2025-04-04T12:11:19.173Z - Connection closed

1 Like

Hi, I have Same probelme here. any clues thanks

Hi. I have a problem.

asterisk@VM-9d8a061d-0352-4e8a-97c3-2e541c08a880:/asterisk_to_openai_rt$ nodejs asterisk_to_openai_rt.js
[
‘This API is using a deprecated version of Swagger!

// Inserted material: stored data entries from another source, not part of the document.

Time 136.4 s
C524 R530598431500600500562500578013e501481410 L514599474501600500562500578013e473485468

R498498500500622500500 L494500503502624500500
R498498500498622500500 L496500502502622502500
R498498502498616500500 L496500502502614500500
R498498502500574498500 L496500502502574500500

Please see Home · swagger-api/swagger-core Wiki · GitHub for more info’
]
N/A | 2025-04-06T19:22:35.191Z [INFO] Connected to ARI at http://127.0.0.1:8088
N/A | 2025-04-06T19:22:35.204Z [INFO] ARI application “stasis_app” started
N/A | 2025-04-06T19:22:35.210Z [INFO] RTP Receiver listening on 127.0.0.1:12000
N/A | 2025-04-06T19:22:40.171Z [INFO] StasisStart event received for channel 1743967360.75, name: PJSIP/4000-00000030
N/A | 2025-04-06T19:22:40.171Z [INFO] SIP channel started: 1743967360.75
N/A | 2025-04-06T19:22:40.178Z [ERROR] Error in SIP channel 1743967360.75: {
“message”: “Write access denied”
}
N/A | 2025-04-06T19:22:42.004Z [INFO] Channel ended: 1743967360.75
N/A | 2025-04-06T19:28:43.739Z [INFO] StasisStart event received for channel 1743967723.80, name: PJSIP/4000-00000033
N/A | 2025-04-06T19:28:43.739Z [INFO] SIP channel started: 1743967723.80
N/A | 2025-04-06T19:28:43.742Z [ERROR] Error in SIP channel 1743967723.80: {
“message”: “Write access denied”
}
N/A | 2025-04-06T19:28:57.793Z [INFO] Channel ended: 1743967723.80

I have same issue, no errors and no audio either. Anyone figured what was issue ? Or any solutions to try

Did you find any solution to this issue?